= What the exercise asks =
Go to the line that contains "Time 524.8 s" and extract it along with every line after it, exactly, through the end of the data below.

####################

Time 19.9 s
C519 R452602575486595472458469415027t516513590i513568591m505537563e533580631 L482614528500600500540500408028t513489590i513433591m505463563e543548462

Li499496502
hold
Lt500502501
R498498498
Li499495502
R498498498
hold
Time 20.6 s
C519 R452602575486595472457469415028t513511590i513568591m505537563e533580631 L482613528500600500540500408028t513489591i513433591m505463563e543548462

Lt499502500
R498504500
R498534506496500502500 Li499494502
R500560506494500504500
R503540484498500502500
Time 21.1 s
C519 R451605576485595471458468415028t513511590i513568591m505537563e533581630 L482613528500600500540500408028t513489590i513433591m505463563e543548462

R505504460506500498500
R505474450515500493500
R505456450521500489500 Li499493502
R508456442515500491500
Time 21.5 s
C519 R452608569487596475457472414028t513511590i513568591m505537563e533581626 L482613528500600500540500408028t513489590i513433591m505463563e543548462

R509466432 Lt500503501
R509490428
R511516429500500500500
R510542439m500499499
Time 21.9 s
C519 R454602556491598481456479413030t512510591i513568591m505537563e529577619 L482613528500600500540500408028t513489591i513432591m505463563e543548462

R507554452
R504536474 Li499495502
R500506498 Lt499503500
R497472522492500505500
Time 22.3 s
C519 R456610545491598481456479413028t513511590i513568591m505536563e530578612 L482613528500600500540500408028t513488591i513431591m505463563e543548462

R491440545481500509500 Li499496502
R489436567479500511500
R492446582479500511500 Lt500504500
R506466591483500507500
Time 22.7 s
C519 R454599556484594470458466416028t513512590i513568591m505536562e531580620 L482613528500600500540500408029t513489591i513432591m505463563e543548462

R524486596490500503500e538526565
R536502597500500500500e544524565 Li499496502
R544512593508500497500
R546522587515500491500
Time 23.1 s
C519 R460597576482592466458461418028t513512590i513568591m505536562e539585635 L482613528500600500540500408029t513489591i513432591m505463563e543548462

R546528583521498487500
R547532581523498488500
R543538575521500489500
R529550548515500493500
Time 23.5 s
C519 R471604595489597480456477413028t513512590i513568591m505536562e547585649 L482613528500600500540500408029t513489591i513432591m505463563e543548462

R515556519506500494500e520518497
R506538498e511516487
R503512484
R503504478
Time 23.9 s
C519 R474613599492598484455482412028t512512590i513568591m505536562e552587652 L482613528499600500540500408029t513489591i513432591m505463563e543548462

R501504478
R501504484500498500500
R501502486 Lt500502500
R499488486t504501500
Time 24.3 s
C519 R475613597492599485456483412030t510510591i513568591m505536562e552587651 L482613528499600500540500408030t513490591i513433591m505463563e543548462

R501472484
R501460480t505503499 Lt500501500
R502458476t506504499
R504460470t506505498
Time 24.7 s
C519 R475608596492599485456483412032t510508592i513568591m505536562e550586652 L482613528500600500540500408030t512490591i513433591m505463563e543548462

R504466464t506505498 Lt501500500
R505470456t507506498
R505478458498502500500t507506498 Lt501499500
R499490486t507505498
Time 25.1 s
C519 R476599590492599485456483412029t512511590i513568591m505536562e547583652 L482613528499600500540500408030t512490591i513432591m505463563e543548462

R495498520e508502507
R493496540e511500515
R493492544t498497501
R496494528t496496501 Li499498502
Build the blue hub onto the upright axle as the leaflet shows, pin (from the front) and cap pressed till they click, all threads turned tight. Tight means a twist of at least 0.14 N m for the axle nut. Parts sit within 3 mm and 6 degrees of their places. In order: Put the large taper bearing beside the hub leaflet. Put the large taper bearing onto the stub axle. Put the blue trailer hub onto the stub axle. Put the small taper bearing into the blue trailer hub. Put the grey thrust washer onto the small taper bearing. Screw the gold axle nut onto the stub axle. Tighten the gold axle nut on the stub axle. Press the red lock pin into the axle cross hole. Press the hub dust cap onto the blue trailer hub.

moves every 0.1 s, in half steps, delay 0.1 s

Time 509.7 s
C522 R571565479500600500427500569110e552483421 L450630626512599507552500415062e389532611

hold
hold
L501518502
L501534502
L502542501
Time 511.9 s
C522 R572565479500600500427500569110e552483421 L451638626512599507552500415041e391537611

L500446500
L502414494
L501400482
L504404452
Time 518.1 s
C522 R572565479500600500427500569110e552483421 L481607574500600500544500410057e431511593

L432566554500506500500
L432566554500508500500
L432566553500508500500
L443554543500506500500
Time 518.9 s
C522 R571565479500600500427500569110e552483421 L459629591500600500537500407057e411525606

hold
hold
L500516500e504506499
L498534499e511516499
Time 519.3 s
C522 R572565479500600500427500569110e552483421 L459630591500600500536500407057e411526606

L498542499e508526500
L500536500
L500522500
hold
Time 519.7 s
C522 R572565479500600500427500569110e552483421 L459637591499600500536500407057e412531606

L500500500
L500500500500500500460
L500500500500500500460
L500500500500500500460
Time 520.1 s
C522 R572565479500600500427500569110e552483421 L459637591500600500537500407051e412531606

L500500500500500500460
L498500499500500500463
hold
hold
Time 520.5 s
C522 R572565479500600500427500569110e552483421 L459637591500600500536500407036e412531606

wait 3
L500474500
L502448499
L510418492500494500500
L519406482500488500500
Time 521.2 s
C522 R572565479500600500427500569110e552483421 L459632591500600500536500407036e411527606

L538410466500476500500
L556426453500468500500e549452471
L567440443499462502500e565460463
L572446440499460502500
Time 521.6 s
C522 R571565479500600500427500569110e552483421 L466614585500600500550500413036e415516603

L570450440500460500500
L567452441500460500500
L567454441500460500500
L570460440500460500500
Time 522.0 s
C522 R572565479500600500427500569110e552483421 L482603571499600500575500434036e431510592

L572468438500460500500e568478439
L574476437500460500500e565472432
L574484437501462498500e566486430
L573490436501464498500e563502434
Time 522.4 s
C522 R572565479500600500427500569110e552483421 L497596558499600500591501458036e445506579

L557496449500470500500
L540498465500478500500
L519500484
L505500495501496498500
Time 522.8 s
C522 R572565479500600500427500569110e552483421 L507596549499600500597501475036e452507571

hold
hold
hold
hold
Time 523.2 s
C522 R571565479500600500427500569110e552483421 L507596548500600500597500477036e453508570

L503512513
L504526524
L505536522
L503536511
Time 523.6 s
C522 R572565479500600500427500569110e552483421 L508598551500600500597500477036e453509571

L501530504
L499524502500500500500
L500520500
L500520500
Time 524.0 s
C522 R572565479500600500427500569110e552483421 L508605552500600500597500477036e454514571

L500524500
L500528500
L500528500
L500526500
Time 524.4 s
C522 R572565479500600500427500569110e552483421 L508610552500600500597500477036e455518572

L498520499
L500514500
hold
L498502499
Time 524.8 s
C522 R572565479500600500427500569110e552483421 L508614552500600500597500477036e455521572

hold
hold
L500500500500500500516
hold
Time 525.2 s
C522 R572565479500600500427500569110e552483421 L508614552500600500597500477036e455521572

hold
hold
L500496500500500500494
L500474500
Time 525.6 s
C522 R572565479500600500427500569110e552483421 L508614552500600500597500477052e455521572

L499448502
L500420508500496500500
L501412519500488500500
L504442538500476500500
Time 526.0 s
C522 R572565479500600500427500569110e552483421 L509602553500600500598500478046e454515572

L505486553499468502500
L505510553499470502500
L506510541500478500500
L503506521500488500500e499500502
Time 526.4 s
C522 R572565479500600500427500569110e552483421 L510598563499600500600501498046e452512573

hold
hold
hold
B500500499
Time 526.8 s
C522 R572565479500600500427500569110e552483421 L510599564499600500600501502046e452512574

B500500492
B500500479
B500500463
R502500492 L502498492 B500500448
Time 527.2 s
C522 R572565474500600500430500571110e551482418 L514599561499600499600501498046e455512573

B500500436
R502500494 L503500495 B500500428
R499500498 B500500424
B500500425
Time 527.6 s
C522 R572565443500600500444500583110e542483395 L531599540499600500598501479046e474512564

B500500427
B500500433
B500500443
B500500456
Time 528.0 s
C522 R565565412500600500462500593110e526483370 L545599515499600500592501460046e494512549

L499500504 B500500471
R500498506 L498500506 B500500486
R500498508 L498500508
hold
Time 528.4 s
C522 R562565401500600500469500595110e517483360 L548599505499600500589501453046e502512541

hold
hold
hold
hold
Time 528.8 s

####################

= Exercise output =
Time 524.8 s
C522 R572565479500600500427500569110e552483421 L508614552500600500597500477036e455521572

hold
hold
L500500500500500500516
hold
Time 525.2 s
C522 R572565479500600500427500569110e552483421 L508614552500600500597500477036e455521572

hold
hold
L500496500500500500494
L500474500
Time 525.6 s
C522 R572565479500600500427500569110e552483421 L508614552500600500597500477052e455521572

L499448502
L500420508500496500500
L501412519500488500500
L504442538500476500500
Time 526.0 s
C522 R572565479500600500427500569110e552483421 L509602553500600500598500478046e454515572

L505486553499468502500
L505510553499470502500
L506510541500478500500
L503506521500488500500e499500502
Time 526.4 s
C522 R572565479500600500427500569110e552483421 L510598563499600500600501498046e452512573

hold
hold
hold
B500500499
Time 526.8 s
C522 R572565479500600500427500569110e552483421 L510599564499600500600501502046e452512574

B500500492
B500500479
B500500463
R502500492 L502498492 B500500448
Time 527.2 s
C522 R572565474500600500430500571110e551482418 L514599561499600499600501498046e455512573

B500500436
R502500494 L503500495 B500500428
R499500498 B500500424
B500500425
Time 527.6 s
C522 R572565443500600500444500583110e542483395 L531599540499600500598501479046e474512564

B500500427
B500500433
B500500443
B500500456
Time 528.0 s
C522 R565565412500600500462500593110e526483370 L545599515499600500592501460046e494512549

L499500504 B500500471
R500498506 L498500506 B500500486
R500498508 L498500508
hold
Time 528.4 s
C522 R562565401500600500469500595110e517483360 L548599505499600500589501453046e502512541

hold
hold
hold
hold
Time 528.8 s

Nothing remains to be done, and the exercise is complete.